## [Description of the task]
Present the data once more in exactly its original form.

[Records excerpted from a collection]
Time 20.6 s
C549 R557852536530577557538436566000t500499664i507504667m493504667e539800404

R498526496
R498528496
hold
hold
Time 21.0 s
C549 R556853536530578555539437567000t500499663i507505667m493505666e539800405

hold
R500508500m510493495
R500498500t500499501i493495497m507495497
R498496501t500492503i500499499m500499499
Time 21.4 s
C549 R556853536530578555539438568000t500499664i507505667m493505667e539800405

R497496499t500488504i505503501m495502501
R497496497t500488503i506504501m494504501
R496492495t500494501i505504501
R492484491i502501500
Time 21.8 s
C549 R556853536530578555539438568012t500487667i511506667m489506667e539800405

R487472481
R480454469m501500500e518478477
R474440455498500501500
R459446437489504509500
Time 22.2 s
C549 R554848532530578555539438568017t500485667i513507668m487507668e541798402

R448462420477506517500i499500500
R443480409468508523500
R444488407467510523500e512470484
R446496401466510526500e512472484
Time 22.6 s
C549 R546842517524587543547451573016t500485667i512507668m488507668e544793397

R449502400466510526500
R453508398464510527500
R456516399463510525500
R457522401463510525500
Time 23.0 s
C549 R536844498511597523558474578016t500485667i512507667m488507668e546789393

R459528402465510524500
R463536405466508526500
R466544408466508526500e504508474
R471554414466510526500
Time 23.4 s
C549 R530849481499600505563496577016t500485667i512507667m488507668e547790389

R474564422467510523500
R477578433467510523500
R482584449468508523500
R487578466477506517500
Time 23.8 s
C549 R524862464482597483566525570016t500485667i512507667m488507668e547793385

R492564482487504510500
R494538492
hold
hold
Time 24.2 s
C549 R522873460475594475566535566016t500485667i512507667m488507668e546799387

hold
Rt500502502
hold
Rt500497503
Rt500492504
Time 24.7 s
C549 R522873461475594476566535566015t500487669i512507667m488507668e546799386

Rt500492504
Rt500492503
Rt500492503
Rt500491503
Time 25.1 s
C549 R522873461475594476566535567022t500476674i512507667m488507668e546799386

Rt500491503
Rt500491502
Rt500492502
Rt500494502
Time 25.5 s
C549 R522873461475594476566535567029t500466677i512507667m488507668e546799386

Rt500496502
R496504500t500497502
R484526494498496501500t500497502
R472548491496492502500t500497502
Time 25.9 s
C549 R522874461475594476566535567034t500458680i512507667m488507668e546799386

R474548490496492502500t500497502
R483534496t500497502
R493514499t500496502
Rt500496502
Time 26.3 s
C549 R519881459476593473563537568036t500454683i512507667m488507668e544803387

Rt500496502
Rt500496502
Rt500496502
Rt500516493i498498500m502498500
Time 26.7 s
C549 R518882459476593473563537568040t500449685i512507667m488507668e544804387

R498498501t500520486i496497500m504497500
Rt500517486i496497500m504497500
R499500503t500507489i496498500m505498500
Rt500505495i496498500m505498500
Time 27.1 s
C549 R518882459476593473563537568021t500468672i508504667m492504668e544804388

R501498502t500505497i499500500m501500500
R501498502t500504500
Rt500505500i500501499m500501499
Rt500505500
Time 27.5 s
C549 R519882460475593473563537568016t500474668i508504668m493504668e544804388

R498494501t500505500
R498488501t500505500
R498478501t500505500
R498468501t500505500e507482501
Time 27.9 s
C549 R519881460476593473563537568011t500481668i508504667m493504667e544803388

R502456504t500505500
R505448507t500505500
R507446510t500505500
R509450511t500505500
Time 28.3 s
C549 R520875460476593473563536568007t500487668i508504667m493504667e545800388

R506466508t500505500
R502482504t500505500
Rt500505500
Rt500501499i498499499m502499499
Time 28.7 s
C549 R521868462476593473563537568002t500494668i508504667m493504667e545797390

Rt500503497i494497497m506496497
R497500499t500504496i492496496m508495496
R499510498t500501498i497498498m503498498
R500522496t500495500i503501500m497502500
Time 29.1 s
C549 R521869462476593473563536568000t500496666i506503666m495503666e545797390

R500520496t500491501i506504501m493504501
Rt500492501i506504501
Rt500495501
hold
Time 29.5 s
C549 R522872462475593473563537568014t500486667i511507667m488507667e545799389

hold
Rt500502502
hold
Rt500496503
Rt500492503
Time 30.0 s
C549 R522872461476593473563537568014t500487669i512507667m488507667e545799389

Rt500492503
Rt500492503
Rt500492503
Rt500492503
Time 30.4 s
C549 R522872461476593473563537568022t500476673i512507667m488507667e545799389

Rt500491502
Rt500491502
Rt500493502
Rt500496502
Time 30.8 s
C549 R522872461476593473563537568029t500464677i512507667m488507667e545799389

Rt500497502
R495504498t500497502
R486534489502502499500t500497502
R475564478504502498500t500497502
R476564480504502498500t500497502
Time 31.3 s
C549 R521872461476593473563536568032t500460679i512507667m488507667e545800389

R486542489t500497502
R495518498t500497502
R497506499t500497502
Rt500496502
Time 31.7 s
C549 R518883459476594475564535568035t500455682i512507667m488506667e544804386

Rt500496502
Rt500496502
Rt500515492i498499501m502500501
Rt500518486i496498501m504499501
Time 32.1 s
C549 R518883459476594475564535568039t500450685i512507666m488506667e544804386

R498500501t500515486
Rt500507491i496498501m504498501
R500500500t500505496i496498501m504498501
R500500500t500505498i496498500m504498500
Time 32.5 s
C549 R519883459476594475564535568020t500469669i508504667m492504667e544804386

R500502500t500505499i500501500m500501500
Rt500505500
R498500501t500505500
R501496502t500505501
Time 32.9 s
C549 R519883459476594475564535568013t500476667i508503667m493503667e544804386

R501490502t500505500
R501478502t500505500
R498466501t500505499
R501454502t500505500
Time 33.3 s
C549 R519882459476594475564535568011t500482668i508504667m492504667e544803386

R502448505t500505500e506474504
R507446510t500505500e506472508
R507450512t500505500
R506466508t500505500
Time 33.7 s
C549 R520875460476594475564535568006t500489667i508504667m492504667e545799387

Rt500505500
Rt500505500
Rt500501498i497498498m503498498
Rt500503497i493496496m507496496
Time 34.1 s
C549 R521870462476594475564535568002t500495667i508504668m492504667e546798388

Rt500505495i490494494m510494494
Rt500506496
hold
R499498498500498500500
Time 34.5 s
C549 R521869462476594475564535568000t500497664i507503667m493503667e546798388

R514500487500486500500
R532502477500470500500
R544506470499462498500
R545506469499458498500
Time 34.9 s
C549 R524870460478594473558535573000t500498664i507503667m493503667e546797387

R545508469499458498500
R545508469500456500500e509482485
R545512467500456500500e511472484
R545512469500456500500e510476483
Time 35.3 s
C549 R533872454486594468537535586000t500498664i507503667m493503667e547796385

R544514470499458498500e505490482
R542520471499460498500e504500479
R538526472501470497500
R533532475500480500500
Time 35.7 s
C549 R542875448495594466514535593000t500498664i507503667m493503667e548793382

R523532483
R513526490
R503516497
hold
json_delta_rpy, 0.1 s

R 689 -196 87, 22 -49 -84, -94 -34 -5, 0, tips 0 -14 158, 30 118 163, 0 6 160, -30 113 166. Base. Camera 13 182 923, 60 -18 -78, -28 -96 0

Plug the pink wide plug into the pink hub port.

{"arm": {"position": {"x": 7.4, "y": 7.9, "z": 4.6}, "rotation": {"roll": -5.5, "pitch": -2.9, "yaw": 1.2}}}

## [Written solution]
Time 20.6 s
C549 R557852536530577557538436566000t500499664i507504667m493504667e539800404

R498526496
R498528496
hold
hold
Time 21.0 s
C549 R556853536530578555539437567000t500499663i507505667m493505666e539800405

hold
R500508500m510493495
R500498500t500499501i493495497m507495497
R498496501t500492503i500499499m500499499
Time 21.4 s
C549 R556853536530578555539438568000t500499664i507505667m493505667e539800405

R497496499t500488504i505503501m495502501
R497496497t500488503i506504501m494504501
R496492495t500494501i505504501
R492484491i502501500
Time 21.8 s
C549 R556853536530578555539438568012t500487667i511506667m489506667e539800405

R487472481
R480454469m501500500e518478477
R474440455498500501500
R459446437489504509500
Time 22.2 s
C549 R554848532530578555539438568017t500485667i513507668m487507668e541798402

R448462420477506517500i499500500
R443480409468508523500
R444488407467510523500e512470484
R446496401466510526500e512472484
Time 22.6 s
C549 R546842517524587543547451573016t500485667i512507668m488507668e544793397

R449502400466510526500
R453508398464510527500
R456516399463510525500
R457522401463510525500
Time 23.0 s
C549 R536844498511597523558474578016t500485667i512507667m488507668e546789393

R459528402465510524500
R463536405466508526500
R466544408466508526500e504508474
R471554414466510526500
Time 23.4 s
C549 R530849481499600505563496577016t500485667i512507667m488507668e547790389

R474564422467510523500
R477578433467510523500
R482584449468508523500
R487578466477506517500
Time 23.8 s
C549 R524862464482597483566525570016t500485667i512507667m488507668e547793385

R492564482487504510500
R494538492
hold
hold
Time 24.2 s
C549 R522873460475594475566535566016t500485667i512507667m488507668e546799387

hold
Rt500502502
hold
Rt500497503
Rt500492504
Time 24.7 s
C549 R522873461475594476566535566015t500487669i512507667m488507668e546799386

Rt500492504
Rt500492503
Rt500492503
Rt500491503
Time 25.1 s
C549 R522873461475594476566535567022t500476674i512507667m488507668e546799386

Rt500491503
Rt500491502
Rt500492502
Rt500494502
Time 25.5 s
C549 R522873461475594476566535567029t500466677i512507667m488507668e546799386

Rt500496502
R496504500t500497502
R484526494498496501500t500497502
R472548491496492502500t500497502
Time 25.9 s
C549 R522874461475594476566535567034t500458680i512507667m488507668e546799386

R474548490496492502500t500497502
R483534496t500497502
R493514499t500496502
Rt500496502
Time 26.3 s
C549 R519881459476593473563537568036t500454683i512507667m488507668e544803387

Rt500496502
Rt500496502
Rt500496502
Rt500516493i498498500m502498500
Time 26.7 s
C549 R518882459476593473563537568040t500449685i512507667m488507668e544804387

R498498501t500520486i496497500m504497500
Rt500517486i496497500m504497500
R499500503t500507489i496498500m505498500
Rt500505495i496498500m505498500
Time 27.1 s
C549 R518882459476593473563537568021t500468672i508504667m492504668e544804388

R501498502t500505497i499500500m501500500
R501498502t500504500
Rt500505500i500501499m500501499
Rt500505500
Time 27.5 s
C549 R519882460475593473563537568016t500474668i508504668m493504668e544804388

R498494501t500505500
R498488501t500505500
R498478501t500505500
R498468501t500505500e507482501
Time 27.9 s
C549 R519881460476593473563537568011t500481668i508504667m493504667e544803388

R502456504t500505500
R505448507t500505500
R507446510t500505500
R509450511t500505500
Time 28.3 s
C549 R520875460476593473563536568007t500487668i508504667m493504667e545800388

R506466508t500505500
R502482504t500505500
Rt500505500
Rt500501499i498499499m502499499
Time 28.7 s
C549 R521868462476593473563537568002t500494668i508504667m493504667e545797390

Rt500503497i494497497m506496497
R497500499t500504496i492496496m508495496
R499510498t500501498i497498498m503498498
R500522496t500495500i503501500m497502500
Time 29.1 s
C549 R521869462476593473563536568000t500496666i506503666m495503666e545797390

R500520496t500491501i506504501m493504501
Rt500492501i506504501
Rt500495501
hold
Time 29.5 s
C549 R522872462475593473563537568014t500486667i511507667m488507667e545799389

hold
Rt500502502
hold
Rt500496503
Rt500492503
Time 30.0 s
C549 R522872461476593473563537568014t500487669i512507667m488507667e545799389

Rt500492503
Rt500492503
Rt500492503
Rt500492503
Time 30.4 s
C549 R522872461476593473563537568022t500476673i512507667m488507667e545799389

Rt500491502
Rt500491502
Rt500493502
Rt500496502
Time 30.8 s
C549 R522872461476593473563537568029t500464677i512507667m488507667e545799389

Rt500497502
R495504498t500497502
R486534489502502499500t500497502
R475564478504502498500t500497502
R476564480504502498500t500497502
Time 31.3 s
C549 R521872461476593473563536568032t500460679i512507667m488507667e545800389

R486542489t500497502
R495518498t500497502
R497506499t500497502
Rt500496502
Time 31.7 s
C549 R518883459476594475564535568035t500455682i512507667m488506667e544804386

Rt500496502
Rt500496502
Rt500515492i498499501m502500501
Rt500518486i496498501m504499501
Time 32.1 s
C549 R518883459476594475564535568039t500450685i512507666m488506667e544804386

R498500501t500515486
Rt500507491i496498501m504498501
R500500500t500505496i496498501m504498501
R500500500t500505498i496498500m504498500
Time 32.5 s
C549 R519883459476594475564535568020t500469669i508504667m492504667e544804386

R500502500t500505499i500501500m500501500
Rt500505500
R498500501t500505500
R501496502t500505501
Time 32.9 s
C549 R519883459476594475564535568013t500476667i508503667m493503667e544804386

R501490502t500505500
R501478502t500505500
R498466501t500505499
R501454502t500505500
Time 33.3 s
C549 R519882459476594475564535568011t500482668i508504667m492504667e544803386

R502448505t500505500e506474504
R507446510t500505500e506472508
R507450512t500505500
R506466508t500505500
Time 33.7 s
C549 R520875460476594475564535568006t500489667i508504667m492504667e545799387

Rt500505500
Rt500505500
Rt500501498i497498498m503498498
Rt500503497i493496496m507496496
Time 34.1 s
C549 R521870462476594475564535568002t500495667i508504668m492504667e546798388

Rt500505495i490494494m510494494
Rt500506496
hold
R499498498500498500500
Time 34.5 s
C549 R521869462476594475564535568000t500497664i507503667m493503667e546798388

R514500487500486500500
R532502477500470500500
R544506470499462498500
R545506469499458498500
Time 34.9 s
C549 R524870460478594473558535573000t500498664i507503667m493503667e546797387

R545508469499458498500
R545508469500456500500e509482485
R545512467500456500500e511472484
R545512469500456500500e510476483
Time 35.3 s
C549 R533872454486594468537535586000t500498664i507503667m493503667e547796385

R544514470499458498500e505490482
R542520471499460498500e504500479
R538526472501470497500
R533532475500480500500
Time 35.7 s
C549 R542875448495594466514535593000t500498664i507503667m493503667e548793382

R523532483
R513526490
R503516497
hold
json_delta_rpy, 0.1 s

R 689 -196 87, 22 -49 -84, -94 -34 -5, 0, tips 0 -14 158, 30 118 163, 0 6 160, -30 113 166. Base. Camera 13 182 923, 60 -18 -78, -28 -96 0

Plug the pink wide plug into the pink hub port.

{"arm": {"position": {"x": 7.4, "y": 7.9, "z": 4.6}, "rotation": {"roll": -5.5, "pitch": -2.9, "yaw": 1.2}}}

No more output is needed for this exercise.